Hailing from Portland, OR I work by day and blog by night. I like to consider myself a video game connoisseur, playing as many new things as I can get my hands on. Its hard to hold me down to one game for very long before I move on to the next big thing. Luckily, that works pretty well in terms of video game blogging.

3 responses to “Steam sales and bundling will quickly become the bane of Indie developers”

  1. giantsbane says :

    Barometer…is that really the word you were looking for?

    If these sales are detrimental isn’t that problem really on the indie developers? I mean they are the ones allowing their titles to be bundles and sold cheaply.

    I don’t think sales are a bad thing. There’s a lot of indie games I wouldn’t pay 10 or 15$ to try out. But if I can get that at 80% off I might pick it up. Seems like reduced profit is better than no profit, and then theres the possibility that I’ll recommend the game to others.
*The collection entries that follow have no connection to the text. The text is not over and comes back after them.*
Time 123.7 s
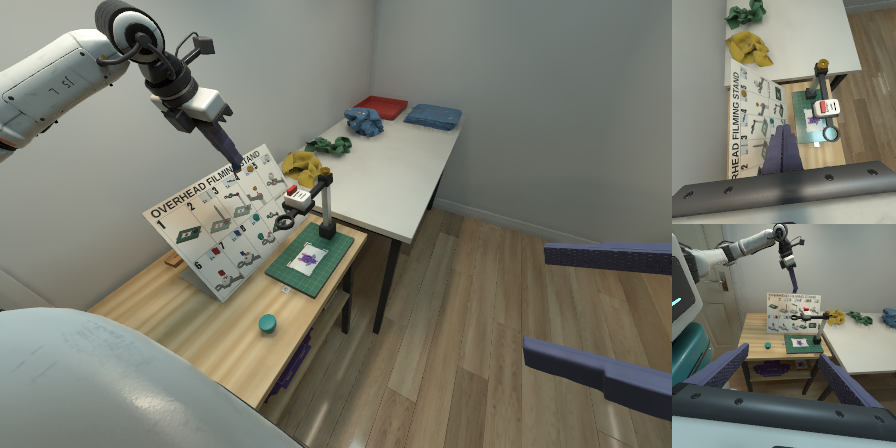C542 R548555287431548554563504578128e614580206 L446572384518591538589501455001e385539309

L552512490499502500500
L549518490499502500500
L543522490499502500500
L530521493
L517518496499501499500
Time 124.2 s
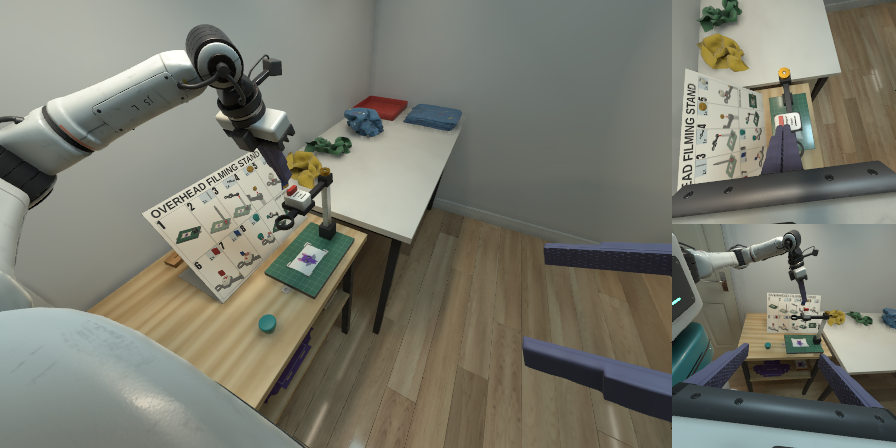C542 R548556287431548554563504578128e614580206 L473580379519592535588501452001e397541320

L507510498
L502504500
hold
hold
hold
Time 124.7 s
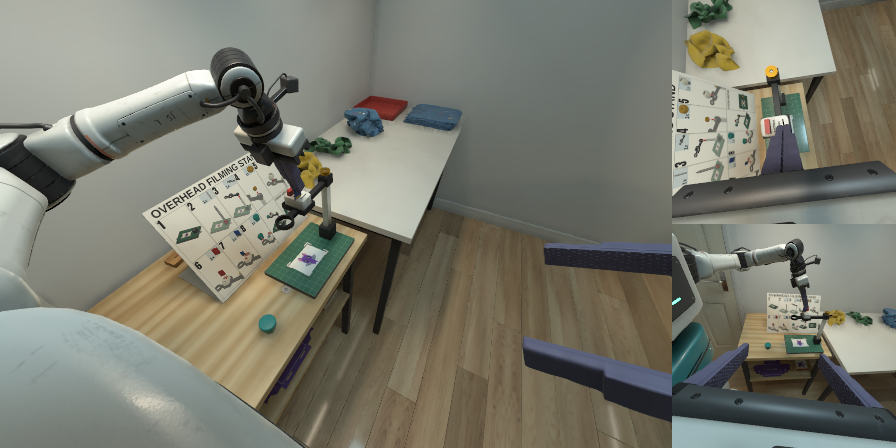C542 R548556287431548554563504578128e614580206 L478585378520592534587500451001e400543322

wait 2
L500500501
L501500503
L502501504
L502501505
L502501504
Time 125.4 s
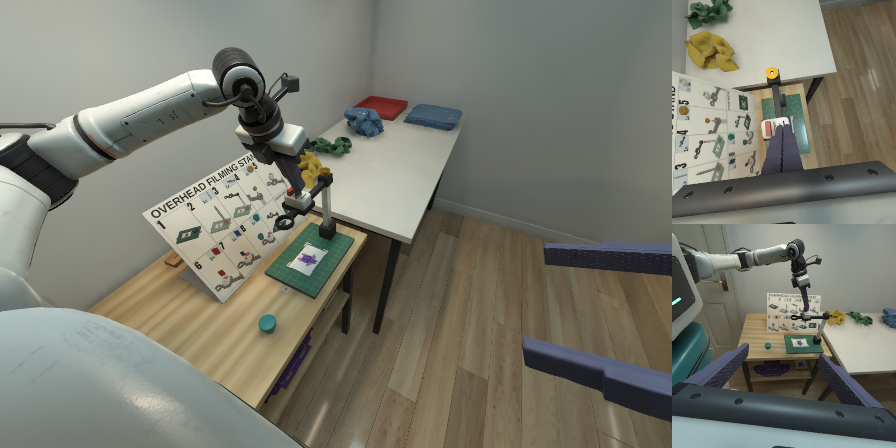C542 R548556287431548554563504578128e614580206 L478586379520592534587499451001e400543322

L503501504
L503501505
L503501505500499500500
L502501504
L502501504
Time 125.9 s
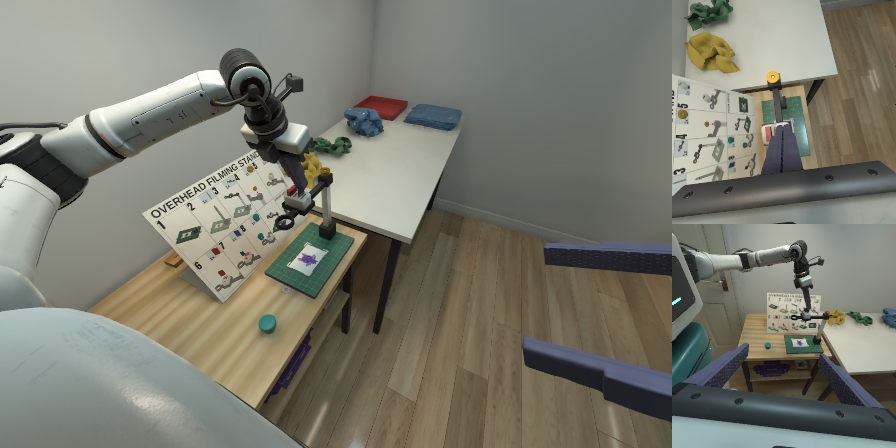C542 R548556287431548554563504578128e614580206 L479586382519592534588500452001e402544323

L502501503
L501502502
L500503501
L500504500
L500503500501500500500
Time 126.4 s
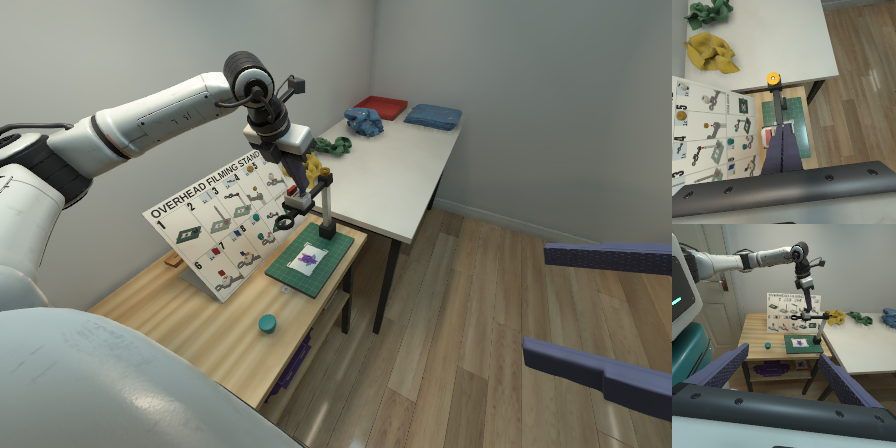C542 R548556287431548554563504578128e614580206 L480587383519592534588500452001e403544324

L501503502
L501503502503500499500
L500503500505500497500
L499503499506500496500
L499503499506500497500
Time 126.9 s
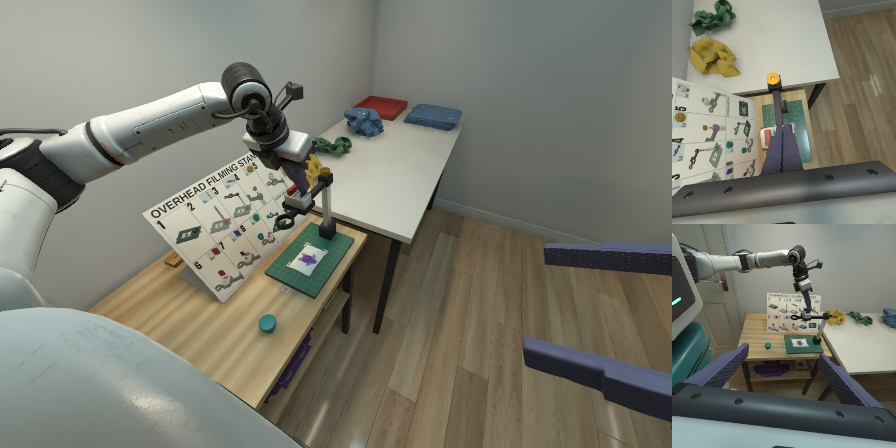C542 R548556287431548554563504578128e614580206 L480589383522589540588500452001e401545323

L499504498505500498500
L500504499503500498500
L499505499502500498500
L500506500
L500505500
I imagine that this is one of the primary reasons these types of deals exist.

  2. Laetus Viator (@LaetusViator) says :

    Hmm… just read the Waves postmortem, but I don’t really see where Squid in a Box suggests the steam sales/bundles are the problem. Yes, the average selling point is lower than the $10 goal, but it doesn’t look like the game was getting much attention outside of sales.

    And generally, without hard numbers on indie bundles & sales, it is anyone’s guess whether it is good or bad for the developers, no? If they pick up the difference in price by selling far more units, why care about the low price? I know if I was a dev, I’d rather sell 10000 games at $1 than 100 games at $10… Gamers get more games, devs get more cash & more players.
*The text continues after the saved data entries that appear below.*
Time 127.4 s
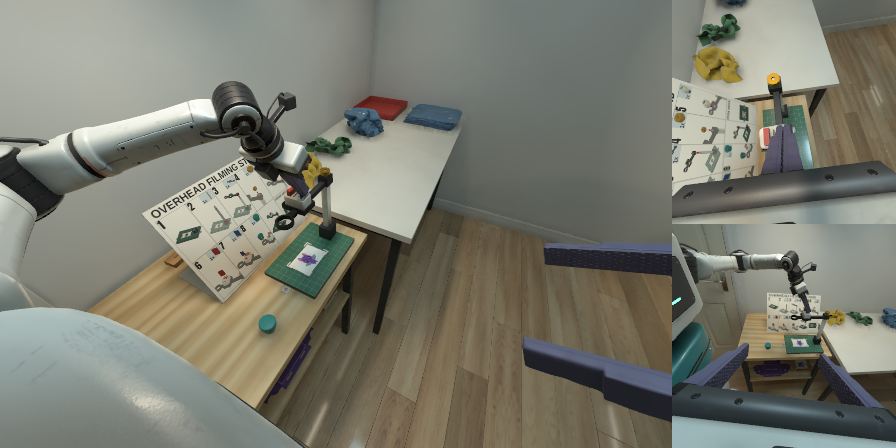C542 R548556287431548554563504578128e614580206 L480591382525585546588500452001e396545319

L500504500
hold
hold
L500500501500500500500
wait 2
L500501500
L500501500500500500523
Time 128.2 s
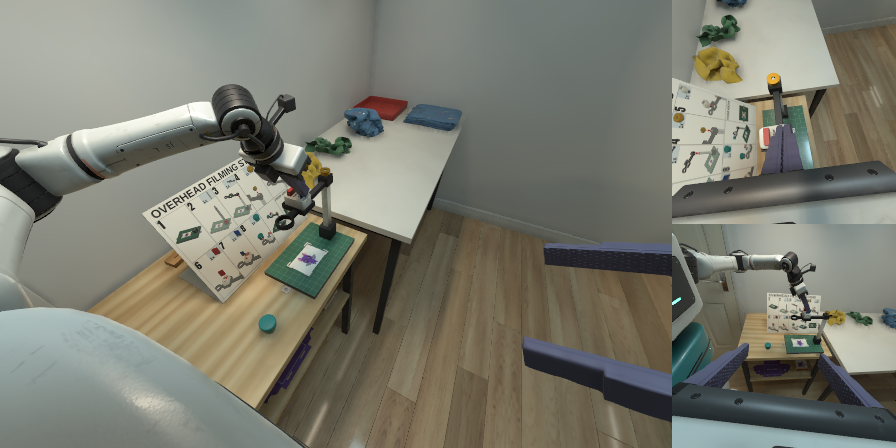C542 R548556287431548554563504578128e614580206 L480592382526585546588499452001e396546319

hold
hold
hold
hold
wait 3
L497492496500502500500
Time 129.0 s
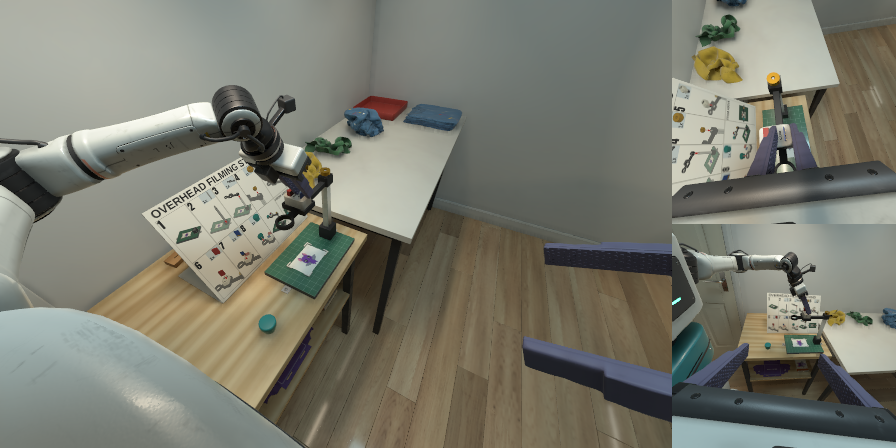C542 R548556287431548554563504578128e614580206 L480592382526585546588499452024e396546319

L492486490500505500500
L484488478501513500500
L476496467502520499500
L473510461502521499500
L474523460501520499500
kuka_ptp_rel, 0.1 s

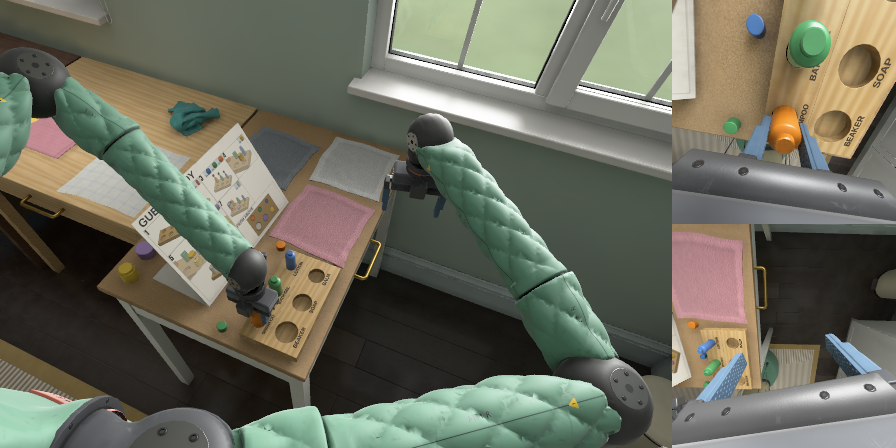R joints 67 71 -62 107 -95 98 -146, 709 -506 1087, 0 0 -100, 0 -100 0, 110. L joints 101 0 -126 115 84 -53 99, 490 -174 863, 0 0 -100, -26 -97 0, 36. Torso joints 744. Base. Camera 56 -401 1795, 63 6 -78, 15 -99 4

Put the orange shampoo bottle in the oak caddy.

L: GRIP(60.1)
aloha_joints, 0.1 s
    A lot of people won’t drop $10-$15 on a complete unknown, but 5 for ~$5 and suddenly it gets much closer to ‘impulse buy’ zone. Indie games also struggle with exposure… but bundle some lesser known title with a more popular one and it helps spread the word.
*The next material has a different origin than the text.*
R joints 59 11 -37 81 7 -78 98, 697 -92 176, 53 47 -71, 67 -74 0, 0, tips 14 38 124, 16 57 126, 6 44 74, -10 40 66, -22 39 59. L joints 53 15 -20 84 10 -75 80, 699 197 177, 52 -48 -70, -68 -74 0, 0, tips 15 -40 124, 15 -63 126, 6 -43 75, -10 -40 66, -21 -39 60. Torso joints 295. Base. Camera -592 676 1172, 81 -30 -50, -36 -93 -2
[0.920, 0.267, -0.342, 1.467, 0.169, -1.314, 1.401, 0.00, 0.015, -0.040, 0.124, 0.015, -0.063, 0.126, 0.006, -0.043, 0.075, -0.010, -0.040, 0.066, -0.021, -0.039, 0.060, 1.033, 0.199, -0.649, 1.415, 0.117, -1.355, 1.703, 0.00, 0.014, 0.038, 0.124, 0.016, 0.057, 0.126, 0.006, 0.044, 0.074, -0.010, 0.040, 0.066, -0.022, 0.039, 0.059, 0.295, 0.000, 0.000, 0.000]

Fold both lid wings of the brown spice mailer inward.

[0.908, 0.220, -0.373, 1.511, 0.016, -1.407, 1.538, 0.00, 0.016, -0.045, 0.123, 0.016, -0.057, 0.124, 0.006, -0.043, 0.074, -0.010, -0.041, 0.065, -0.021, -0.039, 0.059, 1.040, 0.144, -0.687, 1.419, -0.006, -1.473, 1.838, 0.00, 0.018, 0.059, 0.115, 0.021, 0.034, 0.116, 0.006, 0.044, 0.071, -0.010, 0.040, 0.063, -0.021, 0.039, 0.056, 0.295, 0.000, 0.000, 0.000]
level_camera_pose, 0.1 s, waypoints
    Full disclosure, I love bundles enough to have made a tracker for them ( )… so I’m certainly a fan of them! I know I’ve found a lot of indie games I would never have even known about if it hadn’t been for some bundle.

    • Ryan Saul says :

      Love the tracker, ultimately I don’t mind the sales and bundles, especially since it spreads the word so well, but inevitably there may be the reverse effect where all of the noise of constant sales and bundles gets drowned out. I don’t really think there’s much we can do about it and ultimately I like getting a good deal anyway, but its not a sustainable model in my opinion.